Mehmet GİRGİÇ (Keçe Ustası)
1953 Konya doğumlu olan Mehmet Girgiç, keçe sanatının en yetkin isimlerinden birisi. 44 yıldır keçecilikle uğraşan sanatkâr, bu sanatı dedesi Ahmet Girgiç'ten öğrenmiş. Yurt içi ve yurt dışında pek çok sergi gerçekleştiren Mehmet Girgiç öğrenci ve çırak olarak onlarca insanı eğiterek keçe sanatına kazandırmıştır.

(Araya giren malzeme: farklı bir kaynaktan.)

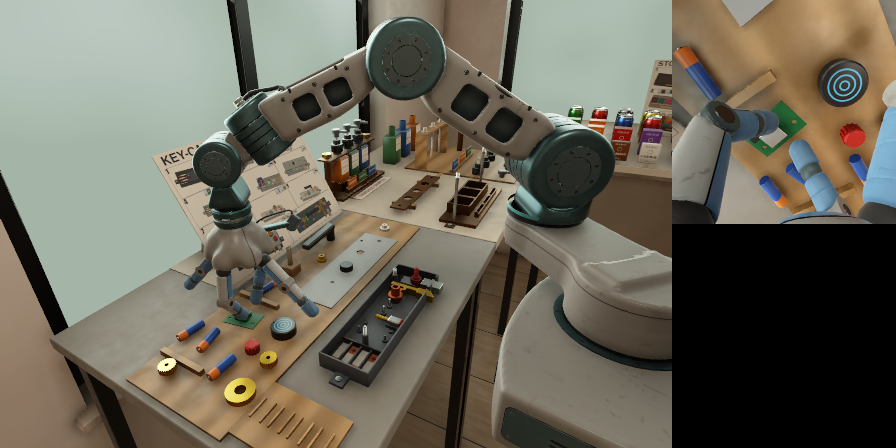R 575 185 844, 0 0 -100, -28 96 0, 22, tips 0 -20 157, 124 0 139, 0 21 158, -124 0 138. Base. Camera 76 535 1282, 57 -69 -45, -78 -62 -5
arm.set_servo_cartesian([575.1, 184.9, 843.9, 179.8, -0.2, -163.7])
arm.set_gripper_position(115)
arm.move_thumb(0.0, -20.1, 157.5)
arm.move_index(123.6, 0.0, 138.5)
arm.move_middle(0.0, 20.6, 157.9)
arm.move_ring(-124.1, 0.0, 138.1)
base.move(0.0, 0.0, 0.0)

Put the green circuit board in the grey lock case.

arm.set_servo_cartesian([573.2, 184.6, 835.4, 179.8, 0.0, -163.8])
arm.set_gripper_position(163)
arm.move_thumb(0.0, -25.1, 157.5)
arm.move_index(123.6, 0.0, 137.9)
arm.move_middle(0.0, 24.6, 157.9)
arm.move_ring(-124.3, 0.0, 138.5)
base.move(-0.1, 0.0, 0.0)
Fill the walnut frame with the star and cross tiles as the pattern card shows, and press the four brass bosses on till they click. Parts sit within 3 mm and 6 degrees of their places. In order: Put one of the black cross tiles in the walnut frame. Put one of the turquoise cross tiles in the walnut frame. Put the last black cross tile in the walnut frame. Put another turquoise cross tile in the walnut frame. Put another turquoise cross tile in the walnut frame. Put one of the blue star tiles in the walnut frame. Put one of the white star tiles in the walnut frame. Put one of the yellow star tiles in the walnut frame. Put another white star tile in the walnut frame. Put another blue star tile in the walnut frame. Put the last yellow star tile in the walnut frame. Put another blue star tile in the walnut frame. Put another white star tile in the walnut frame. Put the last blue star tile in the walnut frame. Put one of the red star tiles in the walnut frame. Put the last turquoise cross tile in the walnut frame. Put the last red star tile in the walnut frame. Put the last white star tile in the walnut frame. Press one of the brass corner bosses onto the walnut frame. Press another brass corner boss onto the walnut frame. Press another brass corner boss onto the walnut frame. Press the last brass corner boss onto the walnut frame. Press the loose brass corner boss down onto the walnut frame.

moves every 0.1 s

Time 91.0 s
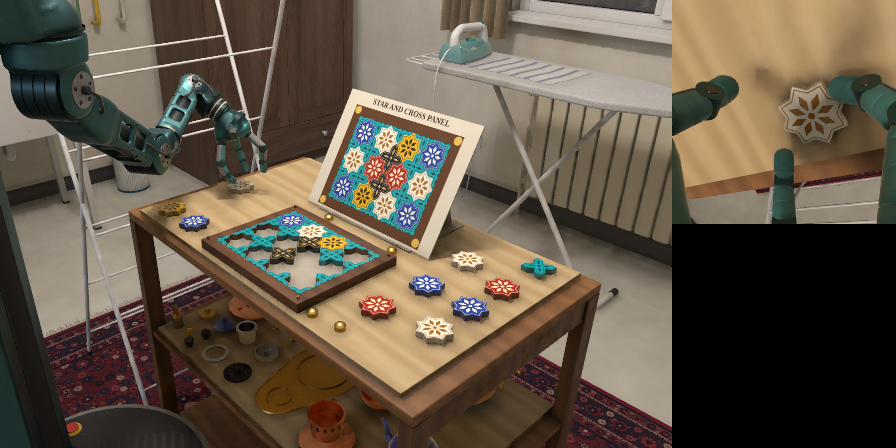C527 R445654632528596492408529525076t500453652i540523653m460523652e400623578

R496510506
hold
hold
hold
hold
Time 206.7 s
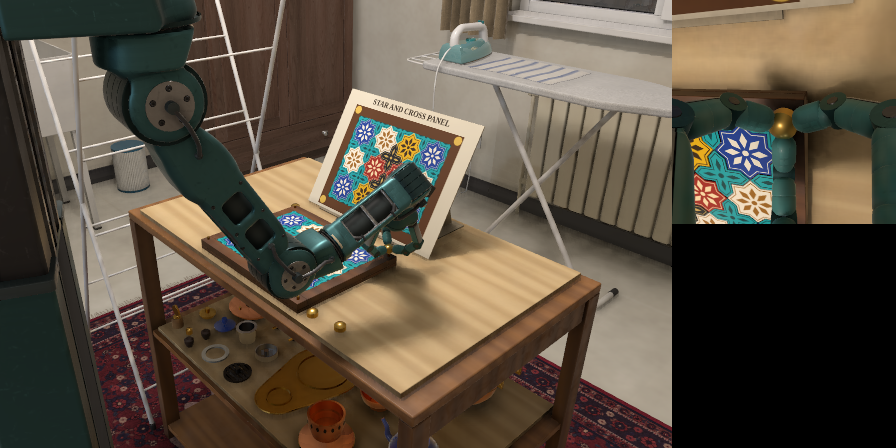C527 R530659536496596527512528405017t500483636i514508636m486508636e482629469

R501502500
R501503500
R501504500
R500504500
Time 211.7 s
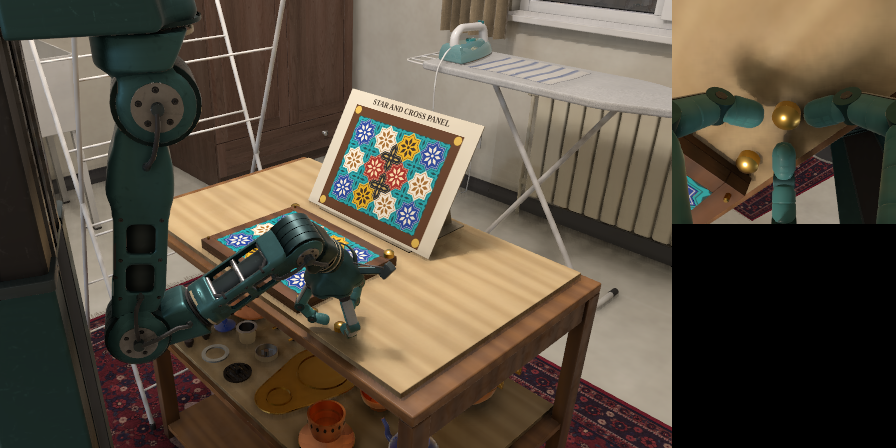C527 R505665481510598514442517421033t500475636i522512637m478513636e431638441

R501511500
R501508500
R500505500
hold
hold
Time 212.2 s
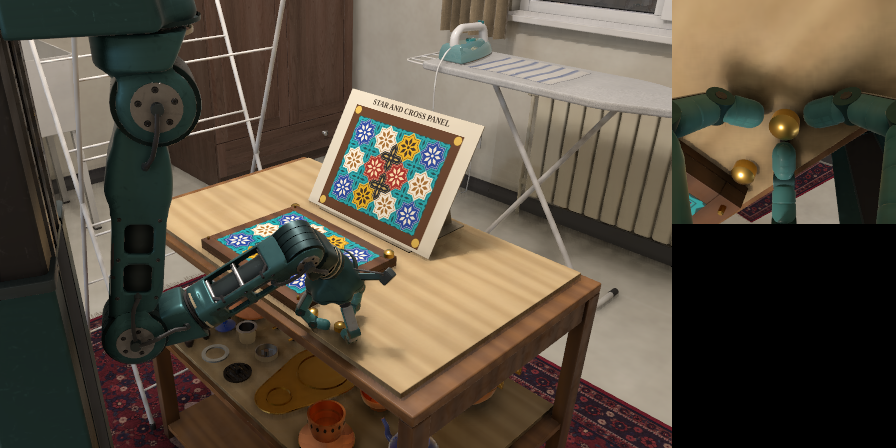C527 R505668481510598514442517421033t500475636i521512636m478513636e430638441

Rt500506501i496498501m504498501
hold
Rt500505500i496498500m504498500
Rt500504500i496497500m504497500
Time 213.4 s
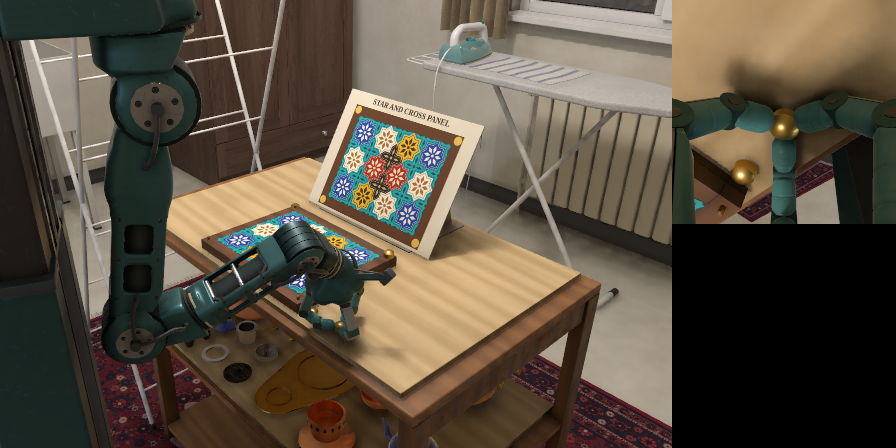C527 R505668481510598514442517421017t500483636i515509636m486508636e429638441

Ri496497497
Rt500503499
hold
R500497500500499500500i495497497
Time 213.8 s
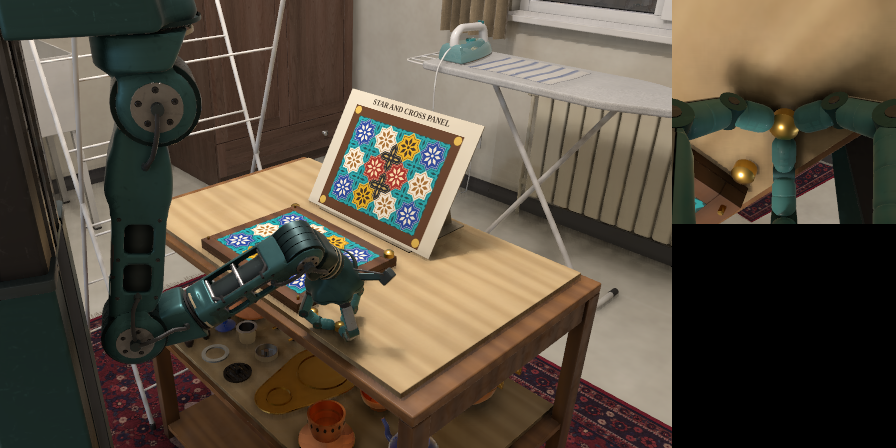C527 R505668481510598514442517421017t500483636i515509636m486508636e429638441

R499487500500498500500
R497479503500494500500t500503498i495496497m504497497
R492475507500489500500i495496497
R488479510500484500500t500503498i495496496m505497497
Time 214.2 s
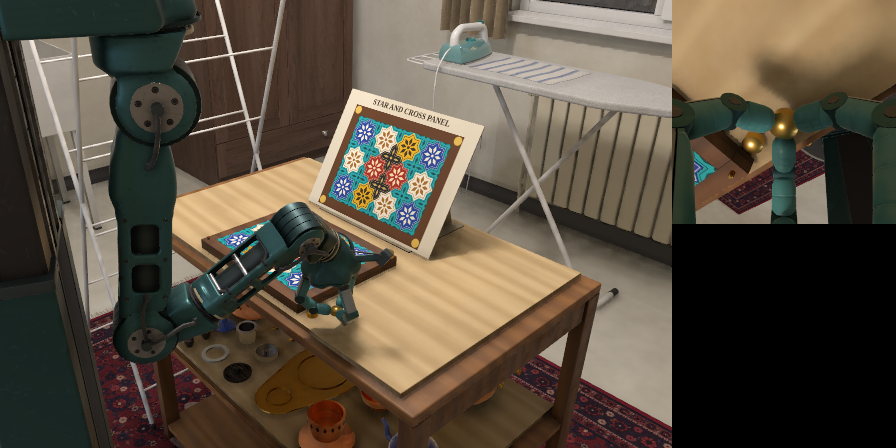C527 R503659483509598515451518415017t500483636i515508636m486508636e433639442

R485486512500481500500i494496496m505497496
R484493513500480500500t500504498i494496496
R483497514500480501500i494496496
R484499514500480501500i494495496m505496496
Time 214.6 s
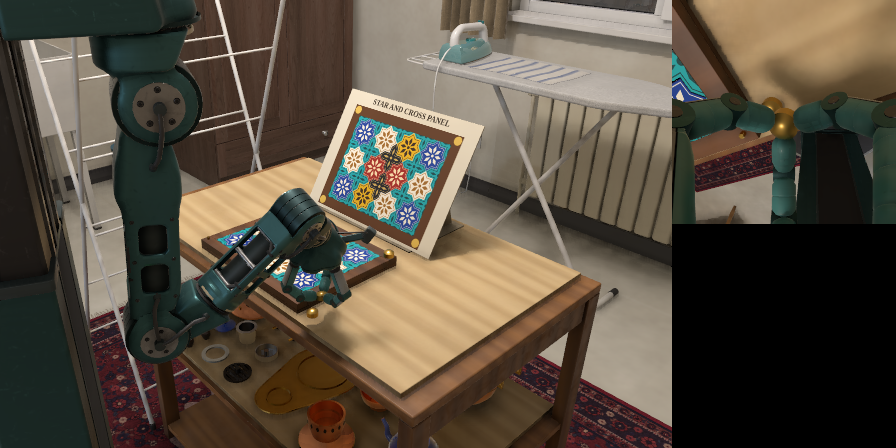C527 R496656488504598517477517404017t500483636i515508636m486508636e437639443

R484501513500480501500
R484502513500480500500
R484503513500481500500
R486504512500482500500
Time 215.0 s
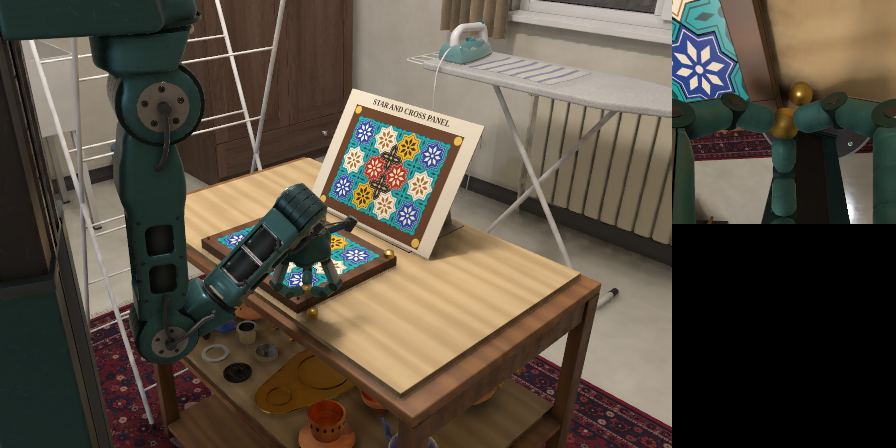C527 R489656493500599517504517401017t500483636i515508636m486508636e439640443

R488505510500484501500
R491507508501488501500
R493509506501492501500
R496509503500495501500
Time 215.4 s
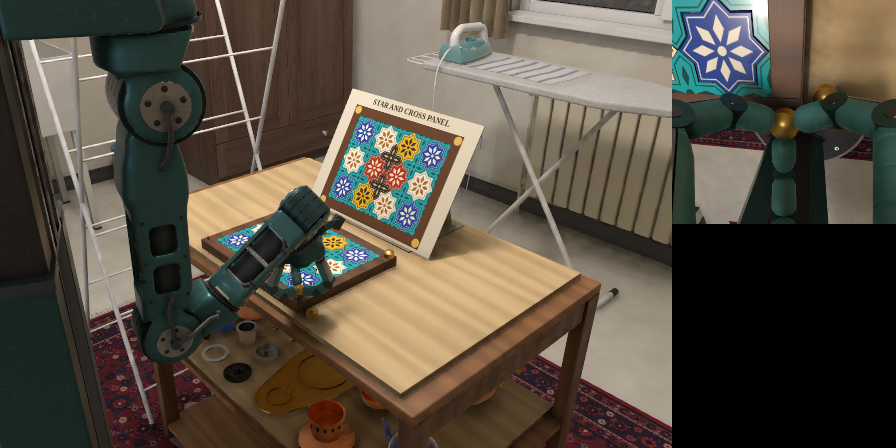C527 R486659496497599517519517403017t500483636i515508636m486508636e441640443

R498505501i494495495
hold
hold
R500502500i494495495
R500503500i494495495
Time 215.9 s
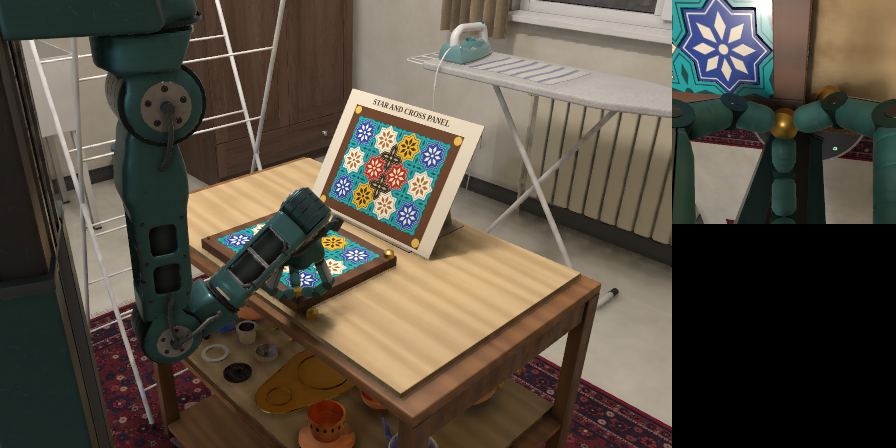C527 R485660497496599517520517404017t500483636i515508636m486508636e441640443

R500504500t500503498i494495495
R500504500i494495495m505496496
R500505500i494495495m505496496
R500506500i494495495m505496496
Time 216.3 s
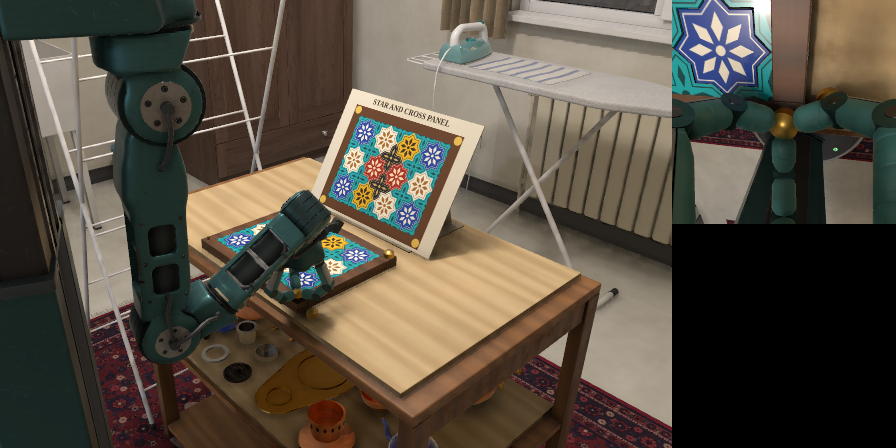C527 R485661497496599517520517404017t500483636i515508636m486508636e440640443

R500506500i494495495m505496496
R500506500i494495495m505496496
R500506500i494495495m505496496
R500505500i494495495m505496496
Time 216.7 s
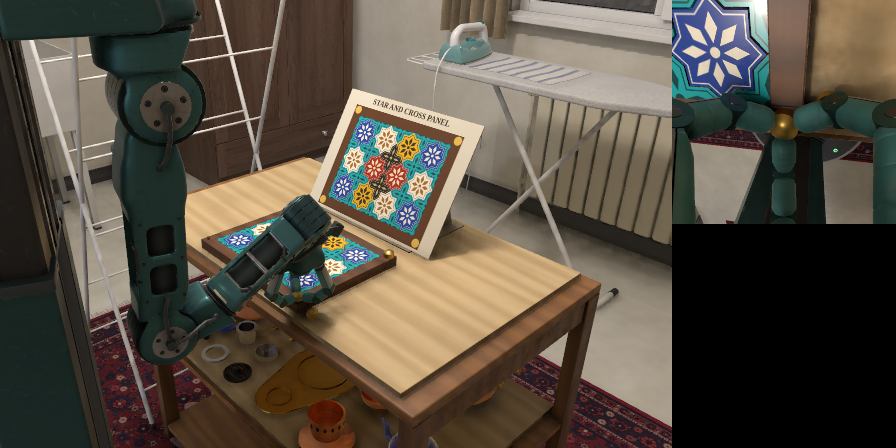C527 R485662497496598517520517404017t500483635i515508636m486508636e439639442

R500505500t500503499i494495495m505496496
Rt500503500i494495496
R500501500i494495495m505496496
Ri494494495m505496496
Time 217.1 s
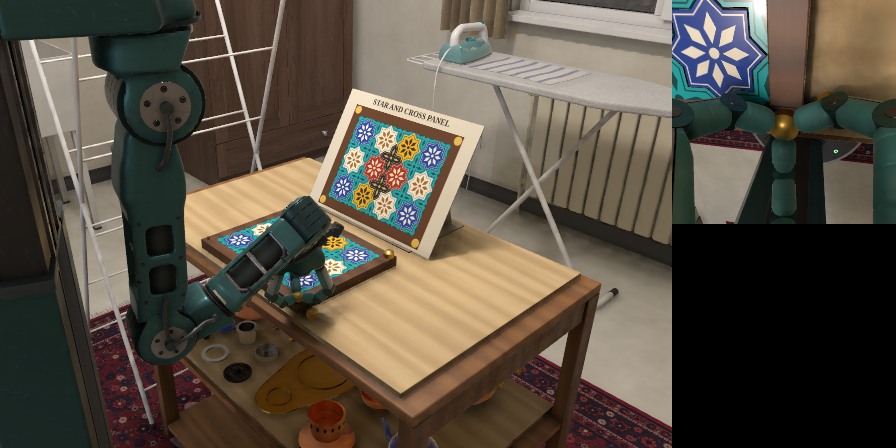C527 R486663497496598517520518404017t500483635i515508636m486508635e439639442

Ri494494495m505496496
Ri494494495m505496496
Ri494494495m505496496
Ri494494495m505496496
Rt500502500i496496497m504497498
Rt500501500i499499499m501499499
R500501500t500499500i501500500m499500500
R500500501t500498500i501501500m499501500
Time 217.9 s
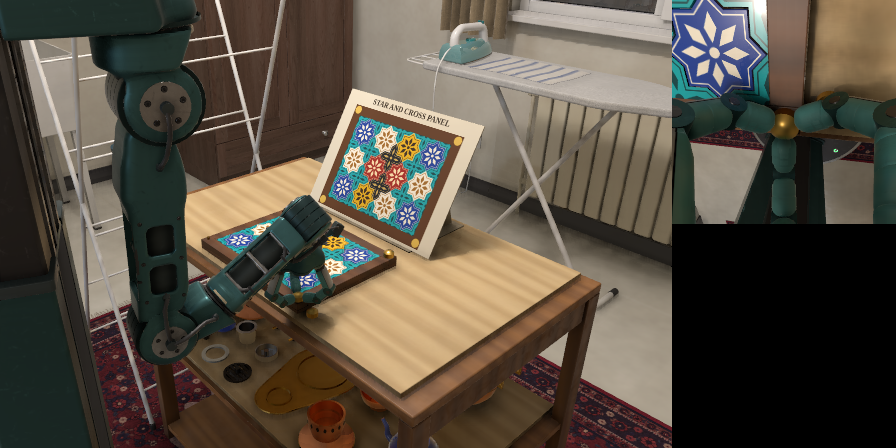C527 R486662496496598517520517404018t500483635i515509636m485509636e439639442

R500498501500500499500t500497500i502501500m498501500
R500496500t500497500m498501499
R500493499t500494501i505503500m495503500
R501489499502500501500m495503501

Mehmet GÜRSOY (Çini Sanatçısı)
1950 yılında Bekirli'de dünyaya gelen Mehmet Gürsoy, 10 yaşında iken ailesi ile birlikte Kütahya'ya taşındı. Çini sanatı ile profesyonel olarak ilgilenmeye başlaması Kütahya yakınlarında küçük bir köyde ilkokul öğretmeni olarak çalıştığı 1975 yılında gerçekleşti. Yurt içi ve yurt dışında elliden fazla sergi açan, eserleri pek çok müze ve koleksiyonda sergilenen sanatkâr, bugüne kadar yüzden fazla çırak ve öğrenci yetiştirdi. Türkiye'nin yetiştirdiği en önemli çini sanatkârlarından birisi olan Mehmet Gürsoy çalışmalarına Kütahya'daki atölyesinde devam ediyor.
Metin ÖZLEN (Karagöz Sanatçısı)
1940 İstanbul doğumlu olan Metin Özlen (Hayali Safderi), yaklaşık 60 yıldır uğraştığı Karagöz sanatını dedesi Hayali Hayri Bey'den öğrenmiş. Tasvir yapım tekniği ile beğeni kazanan sanatçı, klasik oyunları oynatmadaki başarısı ile de tanınıyor. Klasik oyunlardan, kaybolmaya yüz tutmuş olan "Ferhat ile Şirin" ve'Leyla ile Mecnun' isimli oyunları yeniden hayal perdesine taşımış. Bu sanat dalına yaptığı katkılardan dolayı, birçok ödül almış, sanatını yurt içinde ve yurt dışında çok sayıda gösteri ile sergilendi.